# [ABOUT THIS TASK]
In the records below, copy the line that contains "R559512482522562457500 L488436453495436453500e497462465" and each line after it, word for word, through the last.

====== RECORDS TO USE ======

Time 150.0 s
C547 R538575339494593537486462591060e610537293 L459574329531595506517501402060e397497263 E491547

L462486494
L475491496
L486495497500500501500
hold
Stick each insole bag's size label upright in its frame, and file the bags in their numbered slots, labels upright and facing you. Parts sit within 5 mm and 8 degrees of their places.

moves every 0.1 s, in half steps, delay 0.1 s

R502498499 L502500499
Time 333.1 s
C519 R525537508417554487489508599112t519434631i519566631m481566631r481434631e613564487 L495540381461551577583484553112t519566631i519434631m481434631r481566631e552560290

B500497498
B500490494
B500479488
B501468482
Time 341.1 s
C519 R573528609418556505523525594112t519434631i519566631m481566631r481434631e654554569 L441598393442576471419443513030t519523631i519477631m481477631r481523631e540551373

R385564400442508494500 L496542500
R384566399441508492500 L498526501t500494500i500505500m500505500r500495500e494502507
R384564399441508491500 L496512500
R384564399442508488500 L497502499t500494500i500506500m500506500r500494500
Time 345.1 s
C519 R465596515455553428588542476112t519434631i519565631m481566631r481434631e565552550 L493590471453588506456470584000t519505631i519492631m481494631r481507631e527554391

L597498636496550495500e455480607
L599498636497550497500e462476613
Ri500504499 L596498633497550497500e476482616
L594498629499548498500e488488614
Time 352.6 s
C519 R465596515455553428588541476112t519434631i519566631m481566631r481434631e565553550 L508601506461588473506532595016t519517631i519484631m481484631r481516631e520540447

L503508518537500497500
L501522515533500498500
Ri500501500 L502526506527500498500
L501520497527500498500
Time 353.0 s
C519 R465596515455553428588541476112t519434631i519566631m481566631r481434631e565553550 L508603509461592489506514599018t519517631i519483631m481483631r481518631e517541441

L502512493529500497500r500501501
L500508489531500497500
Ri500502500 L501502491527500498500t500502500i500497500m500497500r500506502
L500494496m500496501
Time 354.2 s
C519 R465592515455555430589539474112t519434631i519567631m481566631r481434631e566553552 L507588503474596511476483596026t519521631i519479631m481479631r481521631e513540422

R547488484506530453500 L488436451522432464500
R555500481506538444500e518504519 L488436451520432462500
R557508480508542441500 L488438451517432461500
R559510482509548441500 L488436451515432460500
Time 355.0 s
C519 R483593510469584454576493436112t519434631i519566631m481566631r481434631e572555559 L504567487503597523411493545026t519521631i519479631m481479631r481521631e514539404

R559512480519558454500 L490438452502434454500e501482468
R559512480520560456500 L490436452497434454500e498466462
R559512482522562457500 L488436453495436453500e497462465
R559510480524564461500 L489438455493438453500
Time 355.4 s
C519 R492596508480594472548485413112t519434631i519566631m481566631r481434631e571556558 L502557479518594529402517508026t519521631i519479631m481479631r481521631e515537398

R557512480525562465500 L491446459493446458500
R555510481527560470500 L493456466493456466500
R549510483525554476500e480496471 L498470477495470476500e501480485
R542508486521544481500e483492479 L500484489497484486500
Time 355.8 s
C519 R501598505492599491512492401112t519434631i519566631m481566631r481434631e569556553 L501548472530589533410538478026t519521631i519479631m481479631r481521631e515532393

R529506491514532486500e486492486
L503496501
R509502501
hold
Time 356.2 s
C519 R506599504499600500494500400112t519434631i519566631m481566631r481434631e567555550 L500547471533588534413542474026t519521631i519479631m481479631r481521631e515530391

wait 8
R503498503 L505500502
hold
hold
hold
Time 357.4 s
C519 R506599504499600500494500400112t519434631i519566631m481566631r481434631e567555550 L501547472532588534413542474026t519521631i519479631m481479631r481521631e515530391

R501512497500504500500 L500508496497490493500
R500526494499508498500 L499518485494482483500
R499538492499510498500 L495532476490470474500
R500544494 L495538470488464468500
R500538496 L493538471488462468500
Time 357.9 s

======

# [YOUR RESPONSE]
R559512482522562457500 L488436453495436453500e497462465
R559510480524564461500 L489438455493438453500
Time 355.4 s
C519 R492596508480594472548485413112t519434631i519566631m481566631r481434631e571556558 L502557479518594529402517508026t519521631i519479631m481479631r481521631e515537398

R557512480525562465500 L491446459493446458500
R555510481527560470500 L493456466493456466500
R549510483525554476500e480496471 L498470477495470476500e501480485
R542508486521544481500e483492479 L500484489497484486500
Time 355.8 s
C519 R501598505492599491512492401112t519434631i519566631m481566631r481434631e569556553 L501548472530589533410538478026t519521631i519479631m481479631r481521631e515532393

R529506491514532486500e486492486
L503496501
R509502501
hold
Time 356.2 s
C519 R506599504499600500494500400112t519434631i519566631m481566631r481434631e567555550 L500547471533588534413542474026t519521631i519479631m481479631r481521631e515530391

wait 8
R503498503 L505500502
hold
hold
hold
Time 357.4 s
C519 R506599504499600500494500400112t519434631i519566631m481566631r481434631e567555550 L501547472532588534413542474026t519521631i519479631m481479631r481521631e515530391

R501512497500504500500 L500508496497490493500
R500526494499508498500 L499518485494482483500
R499538492499510498500 L495532476490470474500
R500544494 L495538470488464468500
R500538496 L493538471488462468500
Time 357.9 s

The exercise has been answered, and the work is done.